Correos 2
Correos 2
(El Interior)
¿Qué peligros te acechaban si atravesabas las tinieblas de su interior?
La educación de zagales no es fácil. Inculcar valores y el orden en que deben aplicarse en cada momento, sobre todo cuando entran en conflicto, …, bueno, bueno, vamos al caso.
Los tres valores que entraban en juego en esta historia eran a saber:
La buena educación, entendida como cortesía y buenas maneras.
La prudencia, entendida como no importunar al prójimo y menos si está trabajando.
Y la eficacia, entendida como resolver lo que a uno le encargan y tiene que hacer.
Pues bien, estos tres elementos entraban en juego cuando, a regañadientes, iba cada tarde a recoger las cartas a la oficina de Correos.
Poco rato después de ver pasar al señor Pedro delante del buzón, desde la plaza donde había recogido la saca del segundo correo de Mirat que llegaba desde Cáceres, yo me acercaba a Correos a recoger las cartas.
Ya he escrito que como teníamos apartado de correos había que pasar por la oficina en vez de que, cómodamente, te llevaran esas mismas cartas a casa.
La altísima puerta del edificio de Correos daba acceso a un jol (luego pasamos a escribir ‘hall’) con una escalera a la izquierda que a su vez daba acceso a la planta superior en la que vivía el Jefe de Correos y su familia.

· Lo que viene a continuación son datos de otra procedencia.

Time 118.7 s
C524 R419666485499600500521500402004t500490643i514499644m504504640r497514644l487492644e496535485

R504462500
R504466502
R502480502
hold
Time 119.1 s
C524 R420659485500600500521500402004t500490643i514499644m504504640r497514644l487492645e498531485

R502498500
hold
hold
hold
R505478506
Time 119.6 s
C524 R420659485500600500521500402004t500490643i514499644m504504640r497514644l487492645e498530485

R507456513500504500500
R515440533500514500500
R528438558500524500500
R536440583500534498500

A la derecha el mostrador de atención al público con ventanal amplio que dejaba ver toda la oficina iluminada por la ventana principal de la fachada; la que servía para llegar al buzón.
Pero tras esa zona iluminada y de acceso directo, atravesando la puerta interior frente a la de la calle, se ocultaba un inquietante interior al que se accedía por un también ya inquietante distribuidor sin luz que, a su izquierda, daba paso a un zaguán amplio y vacío normalmente menos el carro de las sacas. Allí, girándose 90 grados, es decir, mirando como hacia el Arroyo, tras dos peldaños que elevaban el nivel del suelo, se encontraba la habitación en la que los carteros distribuían las cartas (muchas) y los paquetes (pocos).
Creo que nunca subí esos dos peldaños. El mueble, adosado a la pared del fondo, lindera con la casa de los Masa, era una especie de mostrador de madera pintado de color gris azuloso, parecido al guardapolvos que a veces usaba mi padre, con unas separaciones verticales y entre cada separación, el nombre de un pueblo de los de Berzocana para allá a saber: BERZOCANA, NAVEZUELAS, CABAÑAS Y ROTURAS.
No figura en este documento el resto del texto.